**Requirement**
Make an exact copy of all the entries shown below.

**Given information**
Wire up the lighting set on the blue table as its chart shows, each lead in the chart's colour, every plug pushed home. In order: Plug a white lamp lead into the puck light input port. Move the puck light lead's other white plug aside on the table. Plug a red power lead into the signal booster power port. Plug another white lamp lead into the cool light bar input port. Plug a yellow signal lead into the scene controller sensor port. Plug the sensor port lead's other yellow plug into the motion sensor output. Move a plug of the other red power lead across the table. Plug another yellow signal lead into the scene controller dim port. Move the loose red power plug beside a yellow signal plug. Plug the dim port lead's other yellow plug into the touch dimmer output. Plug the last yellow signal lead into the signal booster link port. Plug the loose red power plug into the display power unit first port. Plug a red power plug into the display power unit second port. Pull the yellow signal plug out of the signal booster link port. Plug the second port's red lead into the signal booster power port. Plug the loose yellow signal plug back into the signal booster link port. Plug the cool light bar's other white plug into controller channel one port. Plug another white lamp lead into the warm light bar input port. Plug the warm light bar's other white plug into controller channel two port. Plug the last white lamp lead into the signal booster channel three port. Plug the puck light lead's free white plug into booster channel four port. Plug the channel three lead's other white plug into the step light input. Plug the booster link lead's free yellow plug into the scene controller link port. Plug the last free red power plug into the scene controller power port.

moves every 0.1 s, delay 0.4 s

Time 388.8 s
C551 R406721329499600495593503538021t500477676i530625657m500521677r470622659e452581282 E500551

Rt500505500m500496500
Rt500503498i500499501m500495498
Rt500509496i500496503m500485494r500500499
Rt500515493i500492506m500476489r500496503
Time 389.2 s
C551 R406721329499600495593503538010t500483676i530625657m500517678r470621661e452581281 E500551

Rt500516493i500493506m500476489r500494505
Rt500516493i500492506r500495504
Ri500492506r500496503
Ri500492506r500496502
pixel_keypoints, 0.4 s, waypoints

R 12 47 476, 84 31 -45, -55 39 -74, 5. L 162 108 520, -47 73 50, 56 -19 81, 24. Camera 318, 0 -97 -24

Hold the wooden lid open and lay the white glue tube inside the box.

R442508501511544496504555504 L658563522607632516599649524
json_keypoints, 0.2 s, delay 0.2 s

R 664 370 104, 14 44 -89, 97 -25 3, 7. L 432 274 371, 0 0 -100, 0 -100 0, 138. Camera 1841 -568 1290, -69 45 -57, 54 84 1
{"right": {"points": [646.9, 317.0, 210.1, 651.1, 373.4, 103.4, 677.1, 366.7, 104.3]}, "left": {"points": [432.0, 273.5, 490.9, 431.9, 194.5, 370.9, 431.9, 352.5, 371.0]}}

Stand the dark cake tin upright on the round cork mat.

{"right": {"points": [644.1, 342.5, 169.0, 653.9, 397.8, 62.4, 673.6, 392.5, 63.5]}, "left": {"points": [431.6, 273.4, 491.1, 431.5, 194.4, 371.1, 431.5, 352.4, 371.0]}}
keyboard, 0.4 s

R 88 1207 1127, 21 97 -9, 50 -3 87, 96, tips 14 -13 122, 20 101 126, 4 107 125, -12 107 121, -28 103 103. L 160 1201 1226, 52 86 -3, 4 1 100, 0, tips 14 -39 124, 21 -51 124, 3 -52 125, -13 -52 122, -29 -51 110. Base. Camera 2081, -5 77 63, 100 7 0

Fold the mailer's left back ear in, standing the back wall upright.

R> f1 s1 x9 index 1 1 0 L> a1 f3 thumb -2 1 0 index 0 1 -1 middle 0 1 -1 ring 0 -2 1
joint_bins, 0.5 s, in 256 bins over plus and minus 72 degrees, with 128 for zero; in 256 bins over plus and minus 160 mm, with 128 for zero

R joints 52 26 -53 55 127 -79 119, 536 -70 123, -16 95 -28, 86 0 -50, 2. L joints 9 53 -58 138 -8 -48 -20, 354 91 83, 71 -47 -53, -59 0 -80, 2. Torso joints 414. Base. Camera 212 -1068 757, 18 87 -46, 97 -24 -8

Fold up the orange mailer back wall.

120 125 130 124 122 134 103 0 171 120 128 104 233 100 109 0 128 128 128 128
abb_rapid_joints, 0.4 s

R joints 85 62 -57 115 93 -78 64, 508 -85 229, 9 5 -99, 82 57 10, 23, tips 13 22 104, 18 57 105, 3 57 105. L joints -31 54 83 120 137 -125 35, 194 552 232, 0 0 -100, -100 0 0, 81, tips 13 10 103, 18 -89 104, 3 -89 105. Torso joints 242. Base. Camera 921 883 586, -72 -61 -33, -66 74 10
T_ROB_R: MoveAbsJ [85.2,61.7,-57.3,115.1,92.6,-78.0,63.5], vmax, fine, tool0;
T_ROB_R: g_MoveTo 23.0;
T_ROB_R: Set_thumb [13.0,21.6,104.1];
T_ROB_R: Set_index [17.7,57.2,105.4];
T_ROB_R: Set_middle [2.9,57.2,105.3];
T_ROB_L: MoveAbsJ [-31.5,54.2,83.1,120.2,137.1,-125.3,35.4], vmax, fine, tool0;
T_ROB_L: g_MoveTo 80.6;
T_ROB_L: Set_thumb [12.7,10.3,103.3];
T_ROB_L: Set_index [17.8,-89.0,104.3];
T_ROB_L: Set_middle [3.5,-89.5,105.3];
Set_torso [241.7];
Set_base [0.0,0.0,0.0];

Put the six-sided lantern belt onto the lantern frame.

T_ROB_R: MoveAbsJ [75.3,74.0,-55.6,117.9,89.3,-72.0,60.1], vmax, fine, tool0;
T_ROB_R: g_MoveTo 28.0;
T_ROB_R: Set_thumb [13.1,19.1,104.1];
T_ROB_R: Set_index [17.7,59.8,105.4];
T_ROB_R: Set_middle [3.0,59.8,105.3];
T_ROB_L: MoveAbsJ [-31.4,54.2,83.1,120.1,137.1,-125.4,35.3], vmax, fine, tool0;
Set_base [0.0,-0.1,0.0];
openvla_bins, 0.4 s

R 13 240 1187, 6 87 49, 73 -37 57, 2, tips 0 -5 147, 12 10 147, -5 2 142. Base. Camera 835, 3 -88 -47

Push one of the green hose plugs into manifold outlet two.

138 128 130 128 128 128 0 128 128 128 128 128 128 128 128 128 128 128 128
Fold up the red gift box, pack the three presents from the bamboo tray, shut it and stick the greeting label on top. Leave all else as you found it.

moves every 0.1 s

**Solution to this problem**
Wire up the lighting set on the blue table as its chart shows, each lead in the chart's colour, every plug pushed home. In order: Plug a white lamp lead into the puck light input port. Move the puck light lead's other white plug aside on the table. Plug a red power lead into the signal booster power port. Plug another white lamp lead into the cool light bar input port. Plug a yellow signal lead into the scene controller sensor port. Plug the sensor port lead's other yellow plug into the motion sensor output. Move a plug of the other red power lead across the table. Plug another yellow signal lead into the scene controller dim port. Move the loose red power plug beside a yellow signal plug. Plug the dim port lead's other yellow plug into the touch dimmer output. Plug the last yellow signal lead into the signal booster link port. Plug the loose red power plug into the display power unit first port. Plug a red power plug into the display power unit second port. Pull the yellow signal plug out of the signal booster link port. Plug the second port's red lead into the signal booster power port. Plug the loose yellow signal plug back into the signal booster link port. Plug the cool light bar's other white plug into controller channel one port. Plug another white lamp lead into the warm light bar input port. Plug the warm light bar's other white plug into controller channel two port. Plug the last white lamp lead into the signal booster channel three port. Plug the puck light lead's free white plug into booster channel four port. Plug the channel three lead's other white plug into the step light input. Plug the booster link lead's free yellow plug into the scene controller link port. Plug the last free red power plug into the scene controller power port.

moves every 0.1 s, delay 0.4 s

Time 388.8 s
C551 R406721329499600495593503538021t500477676i530625657m500521677r470622659e452581282 E500551

Rt500505500m500496500
Rt500503498i500499501m500495498
Rt500509496i500496503m500485494r500500499
Rt500515493i500492506m500476489r500496503
Time 389.2 s
C551 R406721329499600495593503538010t500483676i530625657m500517678r470621661e452581281 E500551

Rt500516493i500493506m500476489r500494505
Rt500516493i500492506r500495504
Ri500492506r500496503
Ri500492506r500496502
pixel_keypoints, 0.4 s, waypoints

R 12 47 476, 84 31 -45, -55 39 -74, 5. L 162 108 520, -47 73 50, 56 -19 81, 24. Camera 318, 0 -97 -24

Hold the wooden lid open and lay the white glue tube inside the box.

R442508501511544496504555504 L658563522607632516599649524
json_keypoints, 0.2 s, delay 0.2 s

R 664 370 104, 14 44 -89, 97 -25 3, 7. L 432 274 371, 0 0 -100, 0 -100 0, 138. Camera 1841 -568 1290, -69 45 -57, 54 84 1
{"right": {"points": [646.9, 317.0, 210.1, 651.1, 373.4, 103.4, 677.1, 366.7, 104.3]}, "left": {"points": [432.0, 273.5, 490.9, 431.9, 194.5, 370.9, 431.9, 352.5, 371.0]}}

Stand the dark cake tin upright on the round cork mat.

{"right": {"points": [644.1, 342.5, 169.0, 653.9, 397.8, 62.4, 673.6, 392.5, 63.5]}, "left": {"points": [431.6, 273.4, 491.1, 431.5, 194.4, 371.1, 431.5, 352.4, 371.0]}}
keyboard, 0.4 s

R 88 1207 1127, 21 97 -9, 50 -3 87, 96, tips 14 -13 122, 20 101 126, 4 107 125, -12 107 121, -28 103 103. L 160 1201 1226, 52 86 -3, 4 1 100, 0, tips 14 -39 124, 21 -51 124, 3 -52 125, -13 -52 122, -29 -51 110. Base. Camera 2081, -5 77 63, 100 7 0

Fold the mailer's left back ear in, standing the back wall upright.

R> f1 s1 x9 index 1 1 0 L> a1 f3 thumb -2 1 0 index 0 1 -1 middle 0 1 -1 ring 0 -2 1
joint_bins, 0.5 s, in 256 bins over plus and minus 72 degrees, with 128 for zero; in 256 bins over plus and minus 160 mm, with 128 for zero

R joints 52 26 -53 55 127 -79 119, 536 -70 123, -16 95 -28, 86 0 -50, 2. L joints 9 53 -58 138 -8 -48 -20, 354 91 83, 71 -47 -53, -59 0 -80, 2. Torso joints 414. Base. Camera 212 -1068 757, 18 87 -46, 97 -24 -8

Fold up the orange mailer back wall.

120 125 130 124 122 134 103 0 171 120 128 104 233 100 109 0 128 128 128 128
abb_rapid_joints, 0.4 s

R joints 85 62 -57 115 93 -78 64, 508 -85 229, 9 5 -99, 82 57 10, 23, tips 13 22 104, 18 57 105, 3 57 105. L joints -31 54 83 120 137 -125 35, 194 552 232, 0 0 -100, -100 0 0, 81, tips 13 10 103, 18 -89 104, 3 -89 105. Torso joints 242. Base. Camera 921 883 586, -72 -61 -33, -66 74 10
T_ROB_R: MoveAbsJ [85.2,61.7,-57.3,115.1,92.6,-78.0,63.5], vmax, fine, tool0;
T_ROB_R: g_MoveTo 23.0;
T_ROB_R: Set_thumb [13.0,21.6,104.1];
T_ROB_R: Set_index [17.7,57.2,105.4];
T_ROB_R: Set_middle [2.9,57.2,105.3];
T_ROB_L: MoveAbsJ [-31.5,54.2,83.1,120.2,137.1,-125.3,35.4], vmax, fine, tool0;
T_ROB_L: g_MoveTo 80.6;
T_ROB_L: Set_thumb [12.7,10.3,103.3];
T_ROB_L: Set_index [17.8,-89.0,104.3];
T_ROB_L: Set_middle [3.5,-89.5,105.3];
Set_torso [241.7];
Set_base [0.0,0.0,0.0];

Put the six-sided lantern belt onto the lantern frame.

T_ROB_R: MoveAbsJ [75.3,74.0,-55.6,117.9,89.3,-72.0,60.1], vmax, fine, tool0;
T_ROB_R: g_MoveTo 28.0;
T_ROB_R: Set_thumb [13.1,19.1,104.1];
T_ROB_R: Set_index [17.7,59.8,105.4];
T_ROB_R: Set_middle [3.0,59.8,105.3];
T_ROB_L: MoveAbsJ [-31.4,54.2,83.1,120.1,137.1,-125.4,35.3], vmax, fine, tool0;
Set_base [0.0,-0.1,0.0];
openvla_bins, 0.4 s

R 13 240 1187, 6 87 49, 73 -37 57, 2, tips 0 -5 147, 12 10 147, -5 2 142. Base. Camera 835, 3 -88 -47

Push one of the green hose plugs into manifold outlet two.

138 128 130 128 128 128 0 128 128 128 128 128 128 128 128 128 128 128 128
Fold up the red gift box, pack the three presents from the bamboo tray, shut it and stick the greeting label on top. Leave all else as you found it.

moves every 0.1 s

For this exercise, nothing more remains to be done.